Data structure: a (very) long list of numbers defining a line

  • It is possible to speculate how a neural network stores information/meaning.
  • One can think of information as being stored on a line with a direction in a very high-dimensional co-ordinate system (i.e. “vector”).
  • Using a 3-D graph as a visual example, perhaps an arrow in a certain direction measures how “sports-related” something is.
  • From an origin, 1-D graph (line) is defined by 1 number, 2-D graph by 2 numbers, 3-D graph with 3 numbers.
  • The embedding in the GPT model has something like 12,000 dimensions.
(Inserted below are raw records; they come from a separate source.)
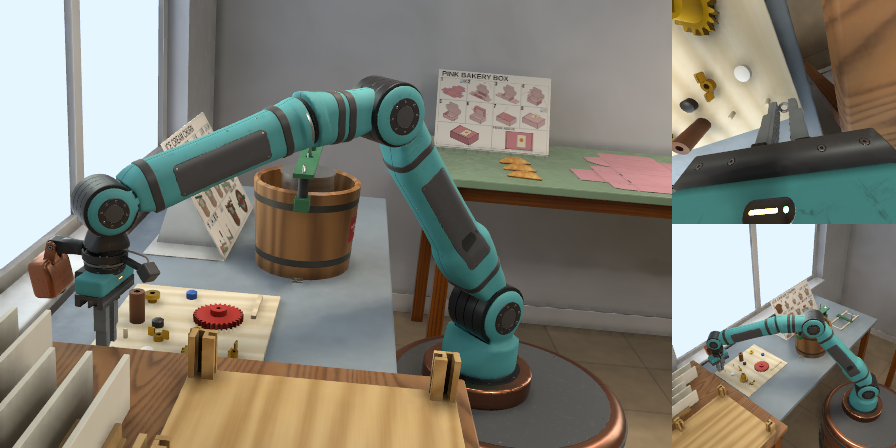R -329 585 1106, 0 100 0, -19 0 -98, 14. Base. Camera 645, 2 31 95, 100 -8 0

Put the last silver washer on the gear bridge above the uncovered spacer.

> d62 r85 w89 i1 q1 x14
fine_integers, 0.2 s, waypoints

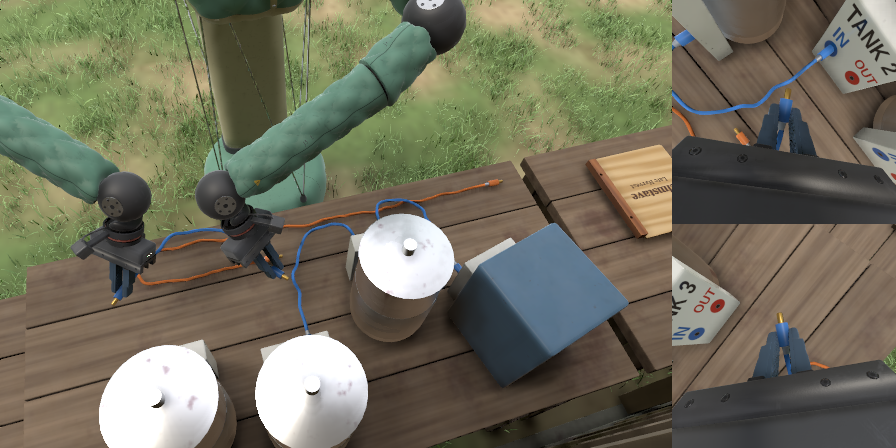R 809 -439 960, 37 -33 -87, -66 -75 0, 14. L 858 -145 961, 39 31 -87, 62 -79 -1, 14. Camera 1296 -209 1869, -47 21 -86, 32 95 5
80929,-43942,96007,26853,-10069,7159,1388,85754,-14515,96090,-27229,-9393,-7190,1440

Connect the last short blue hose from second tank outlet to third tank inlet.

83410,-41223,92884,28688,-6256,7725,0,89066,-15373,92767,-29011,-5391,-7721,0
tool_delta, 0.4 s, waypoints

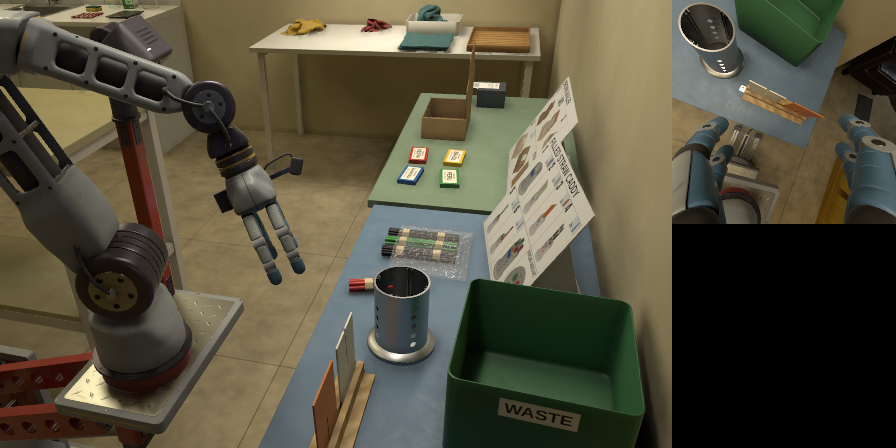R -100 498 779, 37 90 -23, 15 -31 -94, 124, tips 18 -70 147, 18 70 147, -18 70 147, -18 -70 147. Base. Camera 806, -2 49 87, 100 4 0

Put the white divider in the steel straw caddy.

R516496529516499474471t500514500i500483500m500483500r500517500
Something of such a high dimension is practically impossible to visualize accurately (e.g. the relationships between length, volume and surface area would be very surprising). See for example the interactive Tesseract explanation.
  • But the essential idea remains that the magnitude and direction of the vector likely encodes some helpful information.

Training: backpropagation and gradient descent

  • A large pre-labelled dataset and some clever mathematical tricks are required to train the weights and biases of each layer of the neural network.
  • This is something that would only make sense in the late 20th century, with massive computing power readily available.
  • It would be of interest to estimate how many hours it would take if human “computers” were tasked to do the calculations, e.g. in 1900. But in practical terms this could not be done.